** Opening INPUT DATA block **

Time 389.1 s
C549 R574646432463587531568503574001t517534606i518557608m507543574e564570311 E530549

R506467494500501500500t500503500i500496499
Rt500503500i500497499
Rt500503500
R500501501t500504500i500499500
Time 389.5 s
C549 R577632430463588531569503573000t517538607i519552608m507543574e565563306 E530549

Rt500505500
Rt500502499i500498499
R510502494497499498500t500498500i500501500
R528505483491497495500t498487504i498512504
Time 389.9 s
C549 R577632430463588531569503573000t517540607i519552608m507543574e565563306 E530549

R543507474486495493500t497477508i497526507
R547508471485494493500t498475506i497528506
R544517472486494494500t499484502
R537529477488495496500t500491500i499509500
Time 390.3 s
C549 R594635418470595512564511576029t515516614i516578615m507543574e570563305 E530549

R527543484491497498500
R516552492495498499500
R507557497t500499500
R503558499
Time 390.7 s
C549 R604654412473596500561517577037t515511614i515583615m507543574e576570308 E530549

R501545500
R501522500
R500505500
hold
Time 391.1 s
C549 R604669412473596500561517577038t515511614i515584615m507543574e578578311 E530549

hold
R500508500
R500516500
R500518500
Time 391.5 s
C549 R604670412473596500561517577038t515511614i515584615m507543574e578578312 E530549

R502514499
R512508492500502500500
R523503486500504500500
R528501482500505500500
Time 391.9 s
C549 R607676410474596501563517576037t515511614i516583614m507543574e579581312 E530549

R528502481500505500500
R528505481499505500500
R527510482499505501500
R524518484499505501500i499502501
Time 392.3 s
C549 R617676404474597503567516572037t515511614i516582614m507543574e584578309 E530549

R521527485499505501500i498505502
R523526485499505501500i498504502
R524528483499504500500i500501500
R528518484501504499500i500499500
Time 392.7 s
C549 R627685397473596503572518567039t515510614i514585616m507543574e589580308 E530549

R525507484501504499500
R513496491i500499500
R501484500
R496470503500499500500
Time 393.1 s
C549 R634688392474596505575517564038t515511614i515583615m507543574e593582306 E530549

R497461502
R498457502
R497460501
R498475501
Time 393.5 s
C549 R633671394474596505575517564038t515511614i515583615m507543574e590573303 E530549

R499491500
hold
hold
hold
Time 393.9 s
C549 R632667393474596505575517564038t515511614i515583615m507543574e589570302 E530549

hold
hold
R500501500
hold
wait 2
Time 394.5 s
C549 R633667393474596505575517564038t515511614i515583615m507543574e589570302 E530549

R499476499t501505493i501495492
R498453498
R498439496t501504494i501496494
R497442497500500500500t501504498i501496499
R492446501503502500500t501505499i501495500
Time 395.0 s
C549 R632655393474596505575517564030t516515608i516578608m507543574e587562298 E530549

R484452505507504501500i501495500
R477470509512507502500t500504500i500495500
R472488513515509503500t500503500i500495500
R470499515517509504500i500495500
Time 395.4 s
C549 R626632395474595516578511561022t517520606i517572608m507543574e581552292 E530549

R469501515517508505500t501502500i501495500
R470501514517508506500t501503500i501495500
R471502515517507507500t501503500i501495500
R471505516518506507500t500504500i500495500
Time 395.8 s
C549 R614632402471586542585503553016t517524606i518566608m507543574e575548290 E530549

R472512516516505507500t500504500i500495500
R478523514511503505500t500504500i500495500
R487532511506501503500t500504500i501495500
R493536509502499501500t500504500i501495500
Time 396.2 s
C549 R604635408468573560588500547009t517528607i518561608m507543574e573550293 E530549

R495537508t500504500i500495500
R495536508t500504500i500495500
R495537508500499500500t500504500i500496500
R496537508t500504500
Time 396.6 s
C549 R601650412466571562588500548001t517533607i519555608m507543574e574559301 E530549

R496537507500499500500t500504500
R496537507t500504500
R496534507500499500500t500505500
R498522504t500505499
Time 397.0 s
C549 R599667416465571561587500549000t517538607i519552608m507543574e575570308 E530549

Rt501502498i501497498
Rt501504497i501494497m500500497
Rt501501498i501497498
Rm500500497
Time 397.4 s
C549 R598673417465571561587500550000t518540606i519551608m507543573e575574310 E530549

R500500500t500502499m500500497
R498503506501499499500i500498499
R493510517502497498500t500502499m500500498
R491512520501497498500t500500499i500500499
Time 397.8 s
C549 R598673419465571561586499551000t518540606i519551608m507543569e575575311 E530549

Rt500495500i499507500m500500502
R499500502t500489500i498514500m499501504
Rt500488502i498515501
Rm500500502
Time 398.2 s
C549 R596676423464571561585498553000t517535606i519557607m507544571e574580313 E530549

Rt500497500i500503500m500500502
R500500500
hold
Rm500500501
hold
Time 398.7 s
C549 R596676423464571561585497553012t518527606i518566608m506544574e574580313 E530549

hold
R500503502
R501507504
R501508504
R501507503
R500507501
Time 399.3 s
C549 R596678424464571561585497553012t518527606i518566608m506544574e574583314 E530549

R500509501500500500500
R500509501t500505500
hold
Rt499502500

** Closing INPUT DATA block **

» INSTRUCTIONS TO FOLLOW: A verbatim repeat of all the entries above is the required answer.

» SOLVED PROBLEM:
Time 389.1 s
C549 R574646432463587531568503574001t517534606i518557608m507543574e564570311 E530549

R506467494500501500500t500503500i500496499
Rt500503500i500497499
Rt500503500
R500501501t500504500i500499500
Time 389.5 s
C549 R577632430463588531569503573000t517538607i519552608m507543574e565563306 E530549

Rt500505500
Rt500502499i500498499
R510502494497499498500t500498500i500501500
R528505483491497495500t498487504i498512504
Time 389.9 s
C549 R577632430463588531569503573000t517540607i519552608m507543574e565563306 E530549

R543507474486495493500t497477508i497526507
R547508471485494493500t498475506i497528506
R544517472486494494500t499484502
R537529477488495496500t500491500i499509500
Time 390.3 s
C549 R594635418470595512564511576029t515516614i516578615m507543574e570563305 E530549

R527543484491497498500
R516552492495498499500
R507557497t500499500
R503558499
Time 390.7 s
C549 R604654412473596500561517577037t515511614i515583615m507543574e576570308 E530549

R501545500
R501522500
R500505500
hold
Time 391.1 s
C549 R604669412473596500561517577038t515511614i515584615m507543574e578578311 E530549

hold
R500508500
R500516500
R500518500
Time 391.5 s
C549 R604670412473596500561517577038t515511614i515584615m507543574e578578312 E530549

R502514499
R512508492500502500500
R523503486500504500500
R528501482500505500500
Time 391.9 s
C549 R607676410474596501563517576037t515511614i516583614m507543574e579581312 E530549

R528502481500505500500
R528505481499505500500
R527510482499505501500
R524518484499505501500i499502501
Time 392.3 s
C549 R617676404474597503567516572037t515511614i516582614m507543574e584578309 E530549

R521527485499505501500i498505502
R523526485499505501500i498504502
R524528483499504500500i500501500
R528518484501504499500i500499500
Time 392.7 s
C549 R627685397473596503572518567039t515510614i514585616m507543574e589580308 E530549

R525507484501504499500
R513496491i500499500
R501484500
R496470503500499500500
Time 393.1 s
C549 R634688392474596505575517564038t515511614i515583615m507543574e593582306 E530549

R497461502
R498457502
R497460501
R498475501
Time 393.5 s
C549 R633671394474596505575517564038t515511614i515583615m507543574e590573303 E530549

R499491500
hold
hold
hold
Time 393.9 s
C549 R632667393474596505575517564038t515511614i515583615m507543574e589570302 E530549

hold
hold
R500501500
hold
wait 2
Time 394.5 s
C549 R633667393474596505575517564038t515511614i515583615m507543574e589570302 E530549

R499476499t501505493i501495492
R498453498
R498439496t501504494i501496494
R497442497500500500500t501504498i501496499
R492446501503502500500t501505499i501495500
Time 395.0 s
C549 R632655393474596505575517564030t516515608i516578608m507543574e587562298 E530549

R484452505507504501500i501495500
R477470509512507502500t500504500i500495500
R472488513515509503500t500503500i500495500
R470499515517509504500i500495500
Time 395.4 s
C549 R626632395474595516578511561022t517520606i517572608m507543574e581552292 E530549

R469501515517508505500t501502500i501495500
R470501514517508506500t501503500i501495500
R471502515517507507500t501503500i501495500
R471505516518506507500t500504500i500495500
Time 395.8 s
C549 R614632402471586542585503553016t517524606i518566608m507543574e575548290 E530549

R472512516516505507500t500504500i500495500
R478523514511503505500t500504500i500495500
R487532511506501503500t500504500i501495500
R493536509502499501500t500504500i501495500
Time 396.2 s
C549 R604635408468573560588500547009t517528607i518561608m507543574e573550293 E530549

R495537508t500504500i500495500
R495536508t500504500i500495500
R495537508500499500500t500504500i500496500
R496537508t500504500
Time 396.6 s
C549 R601650412466571562588500548001t517533607i519555608m507543574e574559301 E530549

R496537507500499500500t500504500
R496537507t500504500
R496534507500499500500t500505500
R498522504t500505499
Time 397.0 s
C549 R599667416465571561587500549000t517538607i519552608m507543574e575570308 E530549

Rt501502498i501497498
Rt501504497i501494497m500500497
Rt501501498i501497498
Rm500500497
Time 397.4 s
C549 R598673417465571561587500550000t518540606i519551608m507543573e575574310 E530549

R500500500t500502499m500500497
R498503506501499499500i500498499
R493510517502497498500t500502499m500500498
R491512520501497498500t500500499i500500499
Time 397.8 s
C549 R598673419465571561586499551000t518540606i519551608m507543569e575575311 E530549

Rt500495500i499507500m500500502
R499500502t500489500i498514500m499501504
Rt500488502i498515501
Rm500500502
Time 398.2 s
C549 R596676423464571561585498553000t517535606i519557607m507544571e574580313 E530549

Rt500497500i500503500m500500502
R500500500
hold
Rm500500501
hold
Time 398.7 s
C549 R596676423464571561585497553012t518527606i518566608m506544574e574580313 E530549

hold
R500503502
R501507504
R501508504
R501507503
R500507501
Time 399.3 s
C549 R596678424464571561585497553012t518527606i518566608m506544574e574583314 E530549

R500509501500500500500
R500509501t500505500
hold
Rt499502500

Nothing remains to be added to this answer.